NOTES BIOGRAPHIQUES








La vie commence à Granby 
L’antigang 
Une présence discrète en galerie 
Un œil d’architecte 
L’art public : une réponse au doute 
En commençant par la fin 

Une présence discrète en galerie

Une question de choix
À aucun moment de sa vie, Daudelin ne se sera attaché très longtemps à une galerie. Cela ne l’empêchera pas d’exposer ses toiles peintes entre 1954 et 1958 à la galerie Denyse Delrue, rue Crescent à Montréal, en 1958; de présenter des gouaches et des sculptures à la galerie Nova et Vetera (au collège Saint-Laurent) en 1964; ni de montrer ses multiples au public à la galerie Godard en 1970 et de reprendre l’expérience trois ans plus tard, en ajoutant de nouvelles sculptures, à la Galerie III à Montréal. Il s’écoulera près de 15 ans avant qu’il expose ses sculptures récentes chez Esperanza, en 1987 et en 1989, et encore près d’une dizaine d’années avant ses deux expositions de 1998 à Québec, à la galerie Madeleine Lacerte, et à Montréal, chez Simon Blais, où nous retrouvons dessins, peintures et sculptures de 1945 à 1998. Daudelin n’aura donc pas imposé sa présence par l'entremise des galeries. Nous le savons, c’est dans l’espace public que le sculpteur laissera sa marque.
Inauguration de la sculpture Hommage à Claude Jutra
Parc Claude-Jutra Montréal 1997
On remarque à l’avant-plan Mme Louise Beaudoin, alors ministre de la Culture et des Communications
 
Plusieurs raisons expliquent ce fait.
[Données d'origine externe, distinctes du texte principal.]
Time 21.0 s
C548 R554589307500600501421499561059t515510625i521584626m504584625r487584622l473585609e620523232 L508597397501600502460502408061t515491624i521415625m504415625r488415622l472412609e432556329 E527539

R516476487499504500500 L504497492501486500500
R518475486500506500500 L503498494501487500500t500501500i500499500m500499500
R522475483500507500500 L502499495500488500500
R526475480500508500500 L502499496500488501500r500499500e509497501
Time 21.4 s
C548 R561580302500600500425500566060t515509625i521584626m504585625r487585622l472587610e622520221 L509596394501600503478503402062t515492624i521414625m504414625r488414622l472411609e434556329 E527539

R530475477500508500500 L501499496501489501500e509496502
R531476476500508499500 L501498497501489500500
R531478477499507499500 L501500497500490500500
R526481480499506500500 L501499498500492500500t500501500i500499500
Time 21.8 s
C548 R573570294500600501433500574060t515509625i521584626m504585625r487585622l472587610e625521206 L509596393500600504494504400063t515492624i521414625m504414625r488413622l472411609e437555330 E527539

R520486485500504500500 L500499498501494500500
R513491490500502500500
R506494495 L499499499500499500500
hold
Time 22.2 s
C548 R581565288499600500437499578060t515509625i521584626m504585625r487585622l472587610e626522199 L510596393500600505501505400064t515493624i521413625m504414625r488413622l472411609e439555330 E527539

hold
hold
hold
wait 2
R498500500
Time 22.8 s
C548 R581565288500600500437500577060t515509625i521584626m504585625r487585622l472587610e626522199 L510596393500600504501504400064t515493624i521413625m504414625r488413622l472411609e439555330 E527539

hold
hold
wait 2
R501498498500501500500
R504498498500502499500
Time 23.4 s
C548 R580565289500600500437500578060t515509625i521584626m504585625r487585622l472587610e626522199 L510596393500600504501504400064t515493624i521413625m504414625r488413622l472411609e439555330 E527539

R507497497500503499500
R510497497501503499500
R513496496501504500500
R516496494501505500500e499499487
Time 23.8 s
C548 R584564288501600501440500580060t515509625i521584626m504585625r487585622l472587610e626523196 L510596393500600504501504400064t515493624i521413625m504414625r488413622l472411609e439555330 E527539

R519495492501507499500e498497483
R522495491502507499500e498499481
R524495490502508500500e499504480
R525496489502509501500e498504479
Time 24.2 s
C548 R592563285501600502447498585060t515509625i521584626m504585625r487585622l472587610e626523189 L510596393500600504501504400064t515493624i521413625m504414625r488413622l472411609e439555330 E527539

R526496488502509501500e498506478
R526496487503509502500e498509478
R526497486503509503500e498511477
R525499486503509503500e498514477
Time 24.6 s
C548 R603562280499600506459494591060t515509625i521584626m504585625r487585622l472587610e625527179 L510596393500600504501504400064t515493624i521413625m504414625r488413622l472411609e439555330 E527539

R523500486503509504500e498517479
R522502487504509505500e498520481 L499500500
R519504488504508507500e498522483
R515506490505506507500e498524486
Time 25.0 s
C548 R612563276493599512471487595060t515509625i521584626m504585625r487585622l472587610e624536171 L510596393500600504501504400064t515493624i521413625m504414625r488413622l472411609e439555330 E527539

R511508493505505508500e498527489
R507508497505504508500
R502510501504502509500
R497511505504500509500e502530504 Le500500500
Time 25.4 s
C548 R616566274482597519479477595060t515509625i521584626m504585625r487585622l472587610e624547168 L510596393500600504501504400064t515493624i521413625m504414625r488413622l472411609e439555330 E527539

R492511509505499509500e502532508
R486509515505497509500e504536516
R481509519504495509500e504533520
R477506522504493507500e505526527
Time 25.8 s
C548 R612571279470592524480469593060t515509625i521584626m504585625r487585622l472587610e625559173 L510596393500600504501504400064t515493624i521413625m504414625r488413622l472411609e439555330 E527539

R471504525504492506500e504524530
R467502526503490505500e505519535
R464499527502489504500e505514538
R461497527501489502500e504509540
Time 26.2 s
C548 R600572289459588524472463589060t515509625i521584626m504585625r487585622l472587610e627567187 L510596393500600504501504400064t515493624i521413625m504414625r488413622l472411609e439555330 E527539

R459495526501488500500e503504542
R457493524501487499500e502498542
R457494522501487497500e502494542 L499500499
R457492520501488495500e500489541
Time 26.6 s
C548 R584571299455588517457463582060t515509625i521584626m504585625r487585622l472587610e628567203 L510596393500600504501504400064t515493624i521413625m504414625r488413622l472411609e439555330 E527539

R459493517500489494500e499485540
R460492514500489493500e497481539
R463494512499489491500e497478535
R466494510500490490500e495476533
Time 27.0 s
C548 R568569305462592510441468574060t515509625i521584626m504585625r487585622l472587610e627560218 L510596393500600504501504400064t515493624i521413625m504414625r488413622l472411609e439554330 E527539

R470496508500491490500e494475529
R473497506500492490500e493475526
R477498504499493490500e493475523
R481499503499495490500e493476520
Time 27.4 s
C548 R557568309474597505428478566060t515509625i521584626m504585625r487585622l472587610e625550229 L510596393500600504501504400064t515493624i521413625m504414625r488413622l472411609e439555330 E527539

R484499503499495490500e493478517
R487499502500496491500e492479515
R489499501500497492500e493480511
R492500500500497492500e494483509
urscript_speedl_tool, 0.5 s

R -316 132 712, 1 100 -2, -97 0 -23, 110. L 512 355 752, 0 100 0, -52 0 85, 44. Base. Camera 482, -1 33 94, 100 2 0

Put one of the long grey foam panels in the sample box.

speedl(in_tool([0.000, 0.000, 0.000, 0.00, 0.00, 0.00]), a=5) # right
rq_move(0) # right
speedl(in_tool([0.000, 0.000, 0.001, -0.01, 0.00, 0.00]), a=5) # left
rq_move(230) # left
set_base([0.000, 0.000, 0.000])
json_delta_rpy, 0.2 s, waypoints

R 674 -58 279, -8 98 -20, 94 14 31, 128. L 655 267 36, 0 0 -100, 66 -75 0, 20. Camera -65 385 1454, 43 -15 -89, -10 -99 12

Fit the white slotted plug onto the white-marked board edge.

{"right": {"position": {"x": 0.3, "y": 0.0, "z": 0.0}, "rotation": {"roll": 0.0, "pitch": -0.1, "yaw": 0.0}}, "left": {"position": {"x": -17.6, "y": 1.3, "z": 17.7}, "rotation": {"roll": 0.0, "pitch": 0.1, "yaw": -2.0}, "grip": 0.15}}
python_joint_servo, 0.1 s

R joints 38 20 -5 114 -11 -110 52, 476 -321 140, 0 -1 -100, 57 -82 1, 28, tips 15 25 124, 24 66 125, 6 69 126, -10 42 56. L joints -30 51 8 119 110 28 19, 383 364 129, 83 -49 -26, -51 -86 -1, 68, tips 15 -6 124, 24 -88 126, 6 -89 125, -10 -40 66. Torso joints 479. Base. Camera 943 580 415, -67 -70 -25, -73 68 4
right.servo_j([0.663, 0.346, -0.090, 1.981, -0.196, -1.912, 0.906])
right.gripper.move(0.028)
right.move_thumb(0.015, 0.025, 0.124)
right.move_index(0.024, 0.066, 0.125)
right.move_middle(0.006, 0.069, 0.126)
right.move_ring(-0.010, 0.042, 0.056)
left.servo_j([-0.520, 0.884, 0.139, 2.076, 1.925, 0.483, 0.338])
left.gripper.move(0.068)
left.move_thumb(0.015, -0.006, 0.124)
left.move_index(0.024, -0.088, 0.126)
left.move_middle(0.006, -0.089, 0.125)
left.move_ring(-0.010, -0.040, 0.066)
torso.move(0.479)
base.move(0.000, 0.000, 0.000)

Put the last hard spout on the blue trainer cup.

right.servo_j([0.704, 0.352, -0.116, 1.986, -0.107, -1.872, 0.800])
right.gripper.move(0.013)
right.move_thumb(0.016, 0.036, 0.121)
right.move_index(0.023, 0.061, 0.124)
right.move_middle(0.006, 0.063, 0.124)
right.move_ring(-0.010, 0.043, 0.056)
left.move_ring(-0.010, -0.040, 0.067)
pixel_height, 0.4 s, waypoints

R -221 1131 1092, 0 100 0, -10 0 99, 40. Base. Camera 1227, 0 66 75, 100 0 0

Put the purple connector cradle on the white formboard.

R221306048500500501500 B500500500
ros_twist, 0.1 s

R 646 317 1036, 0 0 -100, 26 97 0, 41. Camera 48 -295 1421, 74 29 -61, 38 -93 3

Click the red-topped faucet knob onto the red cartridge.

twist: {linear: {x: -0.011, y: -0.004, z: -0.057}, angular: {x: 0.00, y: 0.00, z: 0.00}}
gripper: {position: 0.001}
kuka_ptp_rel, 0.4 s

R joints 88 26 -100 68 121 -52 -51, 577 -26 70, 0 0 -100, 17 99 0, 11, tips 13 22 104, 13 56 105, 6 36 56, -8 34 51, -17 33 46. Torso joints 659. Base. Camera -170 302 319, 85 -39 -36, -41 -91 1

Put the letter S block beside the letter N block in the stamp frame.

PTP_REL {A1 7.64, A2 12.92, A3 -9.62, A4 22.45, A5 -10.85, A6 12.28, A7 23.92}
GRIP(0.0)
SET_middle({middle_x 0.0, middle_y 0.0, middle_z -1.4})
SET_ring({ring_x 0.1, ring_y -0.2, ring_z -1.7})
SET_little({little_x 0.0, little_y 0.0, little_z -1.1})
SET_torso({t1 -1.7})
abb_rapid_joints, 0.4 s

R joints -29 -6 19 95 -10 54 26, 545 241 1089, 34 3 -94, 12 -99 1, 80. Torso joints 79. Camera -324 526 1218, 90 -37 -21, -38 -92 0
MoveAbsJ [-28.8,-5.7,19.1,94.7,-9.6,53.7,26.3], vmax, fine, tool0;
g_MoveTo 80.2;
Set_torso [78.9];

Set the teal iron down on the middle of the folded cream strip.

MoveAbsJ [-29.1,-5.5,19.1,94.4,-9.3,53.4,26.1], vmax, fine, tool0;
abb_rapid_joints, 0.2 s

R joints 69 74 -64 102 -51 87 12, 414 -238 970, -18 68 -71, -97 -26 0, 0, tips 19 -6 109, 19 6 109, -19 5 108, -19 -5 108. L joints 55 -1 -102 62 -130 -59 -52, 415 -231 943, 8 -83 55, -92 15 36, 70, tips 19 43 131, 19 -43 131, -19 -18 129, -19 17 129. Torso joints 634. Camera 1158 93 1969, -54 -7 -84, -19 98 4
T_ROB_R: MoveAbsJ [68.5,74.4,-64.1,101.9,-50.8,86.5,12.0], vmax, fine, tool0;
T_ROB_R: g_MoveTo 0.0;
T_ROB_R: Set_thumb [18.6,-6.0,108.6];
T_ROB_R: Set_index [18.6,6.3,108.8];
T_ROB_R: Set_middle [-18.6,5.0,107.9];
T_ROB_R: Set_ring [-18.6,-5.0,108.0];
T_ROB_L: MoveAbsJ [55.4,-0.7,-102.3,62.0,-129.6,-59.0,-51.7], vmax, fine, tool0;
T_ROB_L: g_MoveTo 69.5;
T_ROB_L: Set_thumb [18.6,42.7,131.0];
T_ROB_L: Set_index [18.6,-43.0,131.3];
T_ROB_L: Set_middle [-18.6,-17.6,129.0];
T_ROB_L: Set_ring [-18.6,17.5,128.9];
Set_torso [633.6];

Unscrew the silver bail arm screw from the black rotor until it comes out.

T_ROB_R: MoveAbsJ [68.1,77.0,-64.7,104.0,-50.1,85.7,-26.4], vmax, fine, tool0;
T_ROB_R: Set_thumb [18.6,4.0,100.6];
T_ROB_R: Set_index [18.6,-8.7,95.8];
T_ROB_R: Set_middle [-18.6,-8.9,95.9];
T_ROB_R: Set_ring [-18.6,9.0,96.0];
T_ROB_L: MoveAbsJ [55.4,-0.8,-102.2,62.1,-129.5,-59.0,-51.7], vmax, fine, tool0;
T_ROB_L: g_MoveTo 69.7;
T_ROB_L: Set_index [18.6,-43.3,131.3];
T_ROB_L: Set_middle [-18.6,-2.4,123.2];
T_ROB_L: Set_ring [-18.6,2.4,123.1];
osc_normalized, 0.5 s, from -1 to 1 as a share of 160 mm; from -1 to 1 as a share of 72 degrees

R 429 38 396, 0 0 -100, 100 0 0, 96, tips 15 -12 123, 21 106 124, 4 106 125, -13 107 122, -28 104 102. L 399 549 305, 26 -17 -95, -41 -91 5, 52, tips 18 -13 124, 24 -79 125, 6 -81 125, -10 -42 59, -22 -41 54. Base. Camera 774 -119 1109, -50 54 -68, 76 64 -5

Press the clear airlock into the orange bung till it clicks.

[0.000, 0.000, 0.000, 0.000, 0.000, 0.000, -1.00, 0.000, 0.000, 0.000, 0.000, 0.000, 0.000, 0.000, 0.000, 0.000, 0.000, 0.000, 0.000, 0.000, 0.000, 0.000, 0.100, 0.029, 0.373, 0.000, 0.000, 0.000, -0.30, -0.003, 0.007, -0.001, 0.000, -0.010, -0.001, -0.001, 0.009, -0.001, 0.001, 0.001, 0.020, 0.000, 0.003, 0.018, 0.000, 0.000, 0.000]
Il ne se voit pas « produire » en fonction d’une présence régulière en galerie, sans doute parce que de tout temps il a ressenti le besoin d’être utile — ou plutôt, il a craint d’être inutile —, lui qui veut participer à la ville et à la société. Il a l’impression que travailler en fonction d’une galerie, et donc d’acheteurs qui vont posséder une de ses œuvres qui sera exposée dans leur salon, c’est en quelque sorte fonctionner en vase clos. Alors que lorsqu’il conçoit une sculpture pour la rue ou pour un parc, il s’adresse à tout le monde et s’intègre à une équipe, contrairement au strict travail en atelier. En plaçant ainsi sa pierre, il s’intègre lui-même à la construction de la cité.
 
« Mais faire une exposition, tout ça, me touche moins. (…) Et puis, j’ai l’impression que je fais moins des affaires. Autrement, tu as un contrat avec une galerie où tu as un pourcentage. Et je me sens ridicule dans un vernissage. »
 
Il s’agit vraiment pour lui d’une manière d’être comme il l’explique en ces mots : « Je mène une vie relativement simple. Il y a en peut-être qui ne pensent pas ça, mais je ne suis pas sûr que tu puisses rester simple, vraiment simple quand tu travailles avec une galerie. J’ai l’impression que vite tu te laisses prendre et, sans qu’on t’appelle un artiste, toi, tu penses que tu l’es. Je trouve cela un peu plat. Ça me convient moins*. »
 
Le besoin de se sentir utile, de faire corps avec la société puis le désir de travailler avec d’autres à un projet commun le conduisent à une conception de son métier qui a parfois peu de lien avec l’image traditionnelle que l’on se fait de l’artiste associé à une galerie qui le représente.
 
Mais peut-être ses choix sont-ils en bonne partie nés d’un goût constant de construire et d’un intérêt marqué pour l’architecture.
 
* Transcription de l’interview que Charles Daudelin a accordé à Gilles Hénault dans le cadre de l’émission
  L’Atelier, diffusée sur les ondes de la radio de Radio-Canada le 31 mars 1981.